Capitolo VIII (3811)

Appendice (3812)

SOMMARIO: L'analisi della "legge sui pentiti" (la legge 29 maggio 1982, n. 304, che concede larghi benefici - fino all'impunità - ai delatori dei propri complici) e delle sue conseguenze sul sistema giuridico italiano.

("UNA REPUBBLICA PENTITA" - Leggi speciali e imbarbarimento della giustizia in Italia - di Mauro Mellini - Prefazione di Enzo Tortora - Supplemento a »Notizie Radicali nº 58 del 13 marzo 1984)

Capitolo V

Se politici, magistrati, giornalisti hanno preferito evitare un approfondimento critico degli effetti complessivi della legge sui pentiti, lasciando che la generalizzazione del meccanismo del »pentitismo facesse la sua strada quasi per forza d'inerzia, è pur vero che una valutazione dell'effettiva portata, della compatibilità con i principi comunemente accettati del diritto penale e processuale nella nostra civiltà, ed anche un bilancio degli effetti dell'applicazione della legge e le previsioni circa la sua estensione ai processi per altre forme di criminalità organizzata, non possono essere compiuti senza tener conto della correlazione con altre caratteristiche ed altre anomalie del nostro sistema processuale e della situazione in cui versa la Giustizia nel nostro paese.

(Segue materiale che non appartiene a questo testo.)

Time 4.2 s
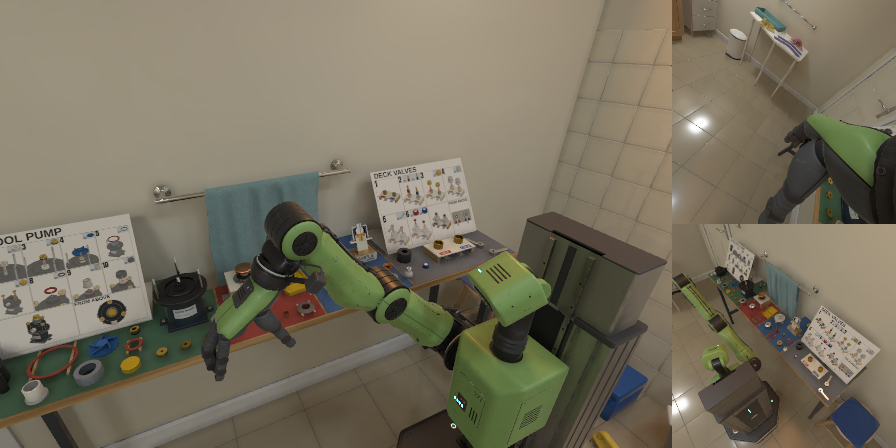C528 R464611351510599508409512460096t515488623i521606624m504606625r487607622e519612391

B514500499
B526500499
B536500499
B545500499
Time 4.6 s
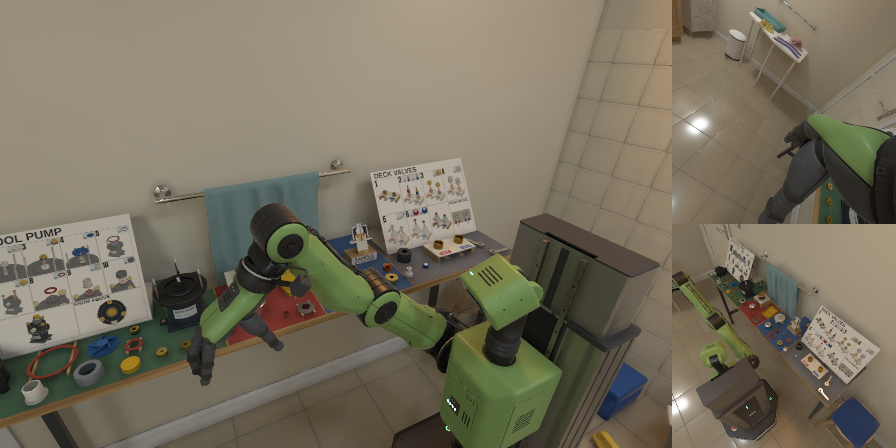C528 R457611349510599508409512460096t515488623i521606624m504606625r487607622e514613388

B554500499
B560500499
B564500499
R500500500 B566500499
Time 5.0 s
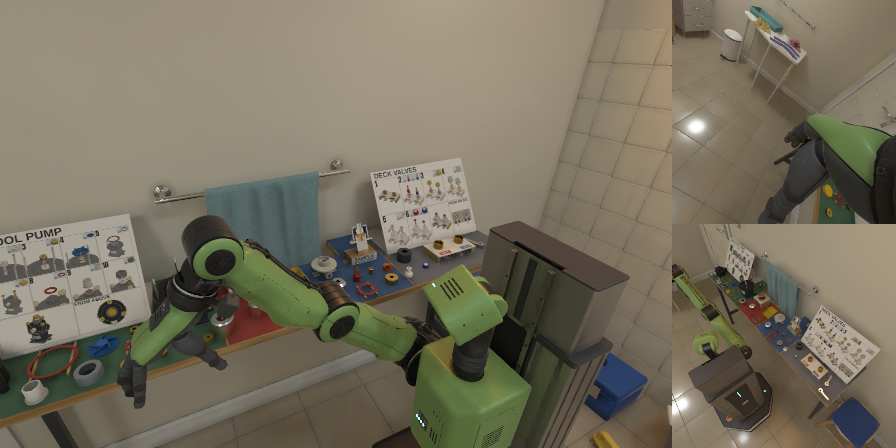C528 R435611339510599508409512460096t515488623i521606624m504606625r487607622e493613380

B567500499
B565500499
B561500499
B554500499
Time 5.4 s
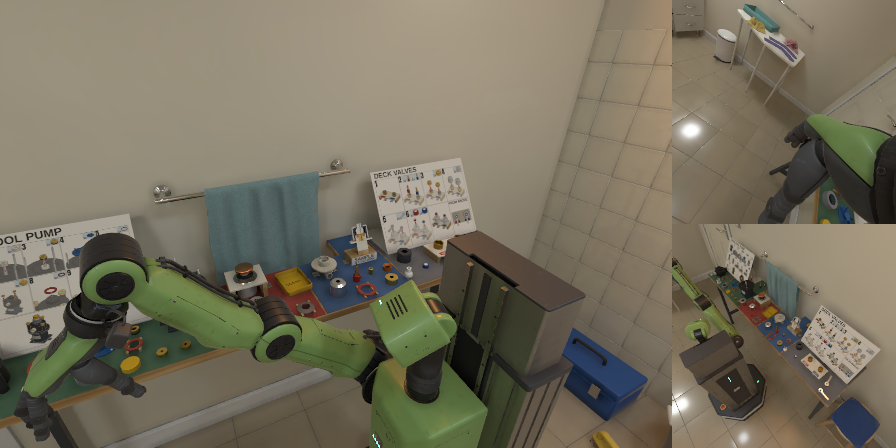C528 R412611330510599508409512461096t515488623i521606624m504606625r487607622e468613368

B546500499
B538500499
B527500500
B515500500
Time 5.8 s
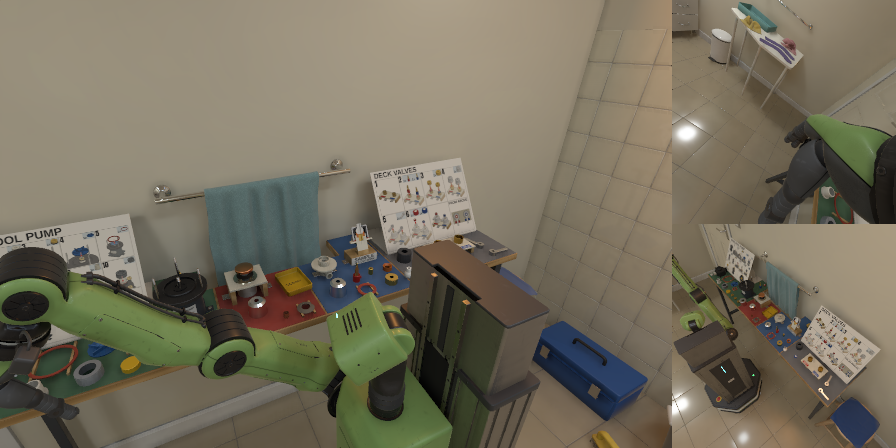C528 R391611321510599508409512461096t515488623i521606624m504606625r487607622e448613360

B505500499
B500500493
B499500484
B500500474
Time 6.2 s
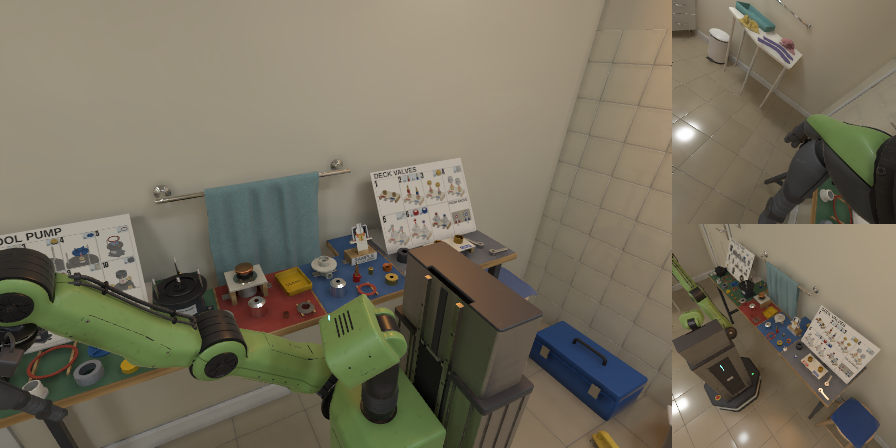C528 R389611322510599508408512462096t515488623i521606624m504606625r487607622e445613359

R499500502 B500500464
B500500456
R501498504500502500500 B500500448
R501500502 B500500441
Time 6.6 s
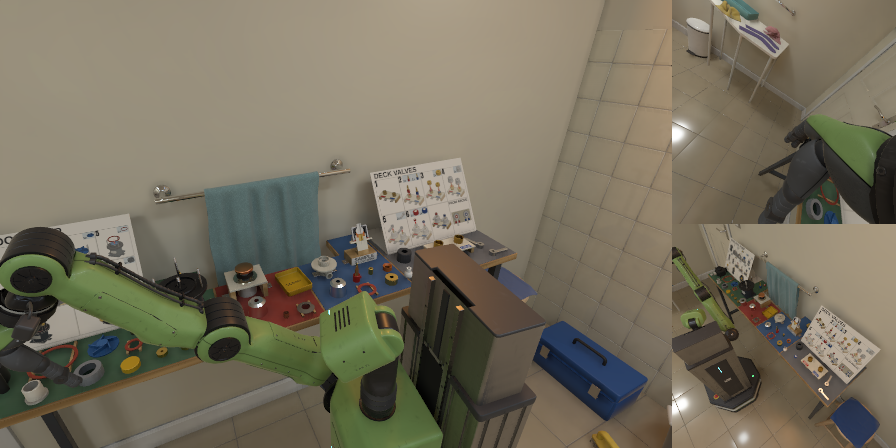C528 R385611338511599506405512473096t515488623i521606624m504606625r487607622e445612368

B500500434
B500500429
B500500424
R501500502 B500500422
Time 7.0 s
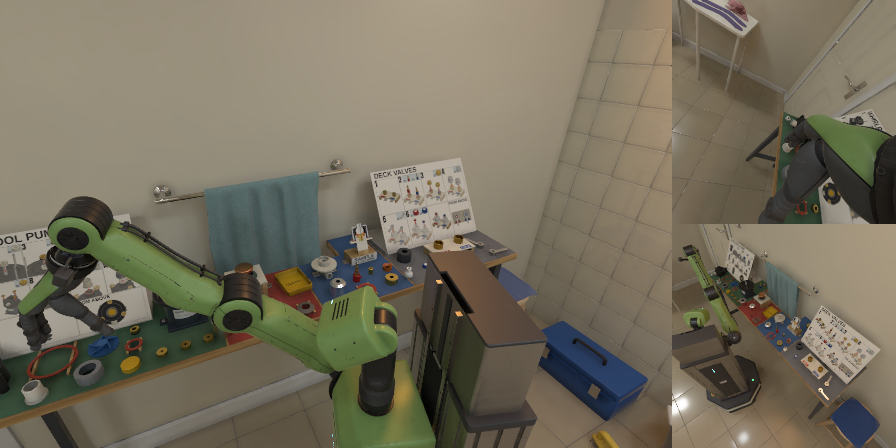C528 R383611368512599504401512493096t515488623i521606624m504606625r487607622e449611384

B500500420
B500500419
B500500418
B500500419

Abbiamo già detto che se può essere fatto un accostamento tra legge sui pentiti e tortura, e se il »pentitismo segna una svolta involutiva nel sistema della prova penale, ciò è dovuto all'abuso della carcerazione preventiva, all'istruttoria scritta e in gran parte segreta, all'indulgenza verso i maxiprocessi, frutto a sua volta almeno in parte, della gran varietà di reati associativi previsti dalle nostre leggi e, non ultimo in ordine d'importanza, al regime carcerario.

Queste considerazioni valgono anche a spiegare il fenomeno cui ripetutamente si è fatto cenno: quello cioè di una estensione di fatto delle prassi introdotte dalla legge sui pentiti a processi nei quali, per la natura dei reati in discussione, tale legge non sarebbe applicabile.

Vediamo dunque come si articoli tale collegamento e come ne scaturiscano conseguenze così gravi.

Se la carcerazione preventiva fosse contenuta in tempi ragionevoli e non assumesse il carattere di espiazione anticipata di pena, la scelta dell'imputato non avrebbe altro oggetto che la sua sorte all'esito del processo e sempreché questo dovesse avere per lui esito sfavorevole. In altre parole l'imputato non ancora raggiunto da prove tali da provocarne la sicura condanna, non avrebbe alcun interesse a »pentirsi ed a contrattare la delazione di complici e magari ad accusare degli innocenti, se non in previsione di un probabile sopraggiungere di tali prove.

Ma quando si pensa alla possibilità di anni di carcerazione preventiva, di mandati di cattura a ripetizione e di conseguenza all'irrogazione di una pena certa già in attesa della sentenza, allora i termini della scelta cambiano completamente. La legge prevede per i pentiti responsabili dei reati più atroci, puniti ordinariamente con l'ergastolo, una pena di gran lunga inferiore al massimo della carcerazione preventiva, anche a prescindere dai sistemi in uso per eludere tale termine.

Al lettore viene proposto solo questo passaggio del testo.